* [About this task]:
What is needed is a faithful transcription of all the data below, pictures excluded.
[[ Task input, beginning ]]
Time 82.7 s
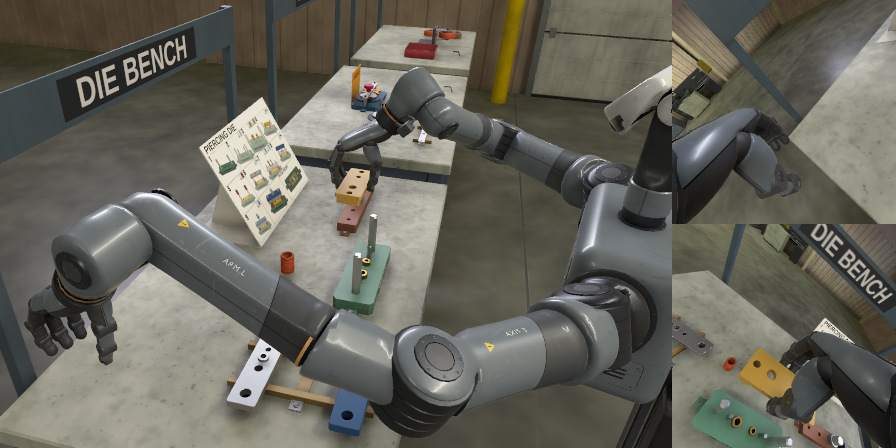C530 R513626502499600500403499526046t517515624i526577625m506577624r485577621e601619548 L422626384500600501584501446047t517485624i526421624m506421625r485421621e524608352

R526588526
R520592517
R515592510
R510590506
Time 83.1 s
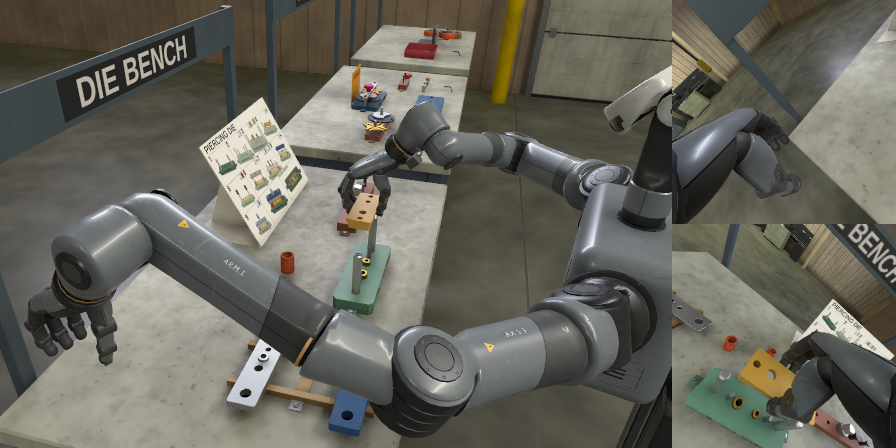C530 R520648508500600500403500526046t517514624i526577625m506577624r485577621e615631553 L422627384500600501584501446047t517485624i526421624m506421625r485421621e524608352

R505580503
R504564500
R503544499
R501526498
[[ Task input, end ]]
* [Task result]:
Time 82.7 s
C530 R513626502499600500403499526046t517515624i526577625m506577624r485577621e601619548 L422626384500600501584501446047t517485624i526421624m506421625r485421621e524608352

R526588526
R520592517
R515592510
R510590506
Time 83.1 s
C530 R520648508500600500403500526046t517514624i526577625m506577624r485577621e615631553 L422627384500600501584501446047t517485624i526421624m506421625r485421621e524608352

R505580503
R504564500
R503544499
R501526498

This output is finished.